Blanca gazed at the diagram, trying to see it from a fresh perspective despite the numbing familiarity of the concepts. "And a 6-sphere generates a whole family of particles, because there's room to avoid the singularity in different ways. But you said you started with a 2-sphere. Do you mean later, when you were working with three-dimensional space?"

"No." The avatar seemed somewhat bemused by the question. "I started exactly as you see here: with two-dimensional space, and a 2-sphere for the standard fiber."

"But why a 2-sphere?" Blanca duplicated the diagram, but used a circle as the standard fiber instead of a sphere. Again, no two paths through the wormhole were the same color at the cross-over point; the main difference was that they took on different colors straight from the whiteness of the, surrounding space, because there were no "north and south poles" now from which they could spread out. "In two-dimensional space, you only need one extra dimension to avoid the singularity."

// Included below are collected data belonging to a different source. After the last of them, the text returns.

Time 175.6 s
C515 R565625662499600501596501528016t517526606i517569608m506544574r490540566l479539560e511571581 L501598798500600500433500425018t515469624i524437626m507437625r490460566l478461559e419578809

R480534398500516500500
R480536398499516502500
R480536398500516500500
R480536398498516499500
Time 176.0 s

"That's true," the avatar conceded. "But I used a two-dimensional standard fiber because this wormhole possesses two degrees of freedom. One keeps the geodesics from colliding at the center. The other keeps the two mouths of the wormhole itself apart. If I'd used a circle as the standard fiber, then the distance between the mouths would have been fixed at precisely zero—which would have been an absurd constraint, when the whole point of the model was to mimic quantum uncertainty."

Blanca felt vis infotrope firing up, frustrated but ever hopeful. They'd reached the heart of the Distance Problem. The exaggerated size of the cones in the diagram was misleading; the gravitational curvature of ordinary space around an elementary particle was negligible, and contributed virtually nothing to the length of the wormhole. It was the way paths through the wormhole coiled around the extra dimensions of the standard fiber that allowed them to be slightly longer than they would have been if the two mouths had simply been glued together, rim to rim.

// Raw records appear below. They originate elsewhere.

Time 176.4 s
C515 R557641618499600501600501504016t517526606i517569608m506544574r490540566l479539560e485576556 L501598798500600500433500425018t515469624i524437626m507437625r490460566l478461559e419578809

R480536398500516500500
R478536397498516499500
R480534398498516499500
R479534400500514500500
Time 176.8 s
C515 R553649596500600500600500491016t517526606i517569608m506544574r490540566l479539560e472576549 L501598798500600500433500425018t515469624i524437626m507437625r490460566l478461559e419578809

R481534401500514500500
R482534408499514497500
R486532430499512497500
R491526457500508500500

Or in reality, much more than slightly.

"Two degrees of freedom," Blanca mused. "The width of the wormhole, and its length. But in your model, each dimension shares those two roles from the start—and if they don't share them equally it gives nonsensical results." Blanca had tried distorting the standard fiber to allow for longer wormholes, but that had been a disaster. Stretching the 6-sphere into a 6-ellipsoid of astronomical proportions allowed for hundred-billion-kilometer wormholes like the Forge had produced, but it also implied the existence of "electrons" shaped like pieces of string of astronomical length. And changing the topology of the standard fiber, rather than just its shape, would have destroyed the correspondence between wormhole mouths and particles. The avatar responded, somewhat defensively, "Maybe I could have done it your way, starting with a circle to keep the geodesics apart. But then I would have had to introduce a second circle to keep the mouth apart-making the standard fiber a 2-torus. If I'd taken that approach, by the time I worked my way up to matching the particle symmetries I would have found myself lumbered with twelve dimensions: six for each purpose. Which would have worked just as well, but it would have been twice as extravagant. And after the debacle of string theory, it was hard enough selling anyone on six."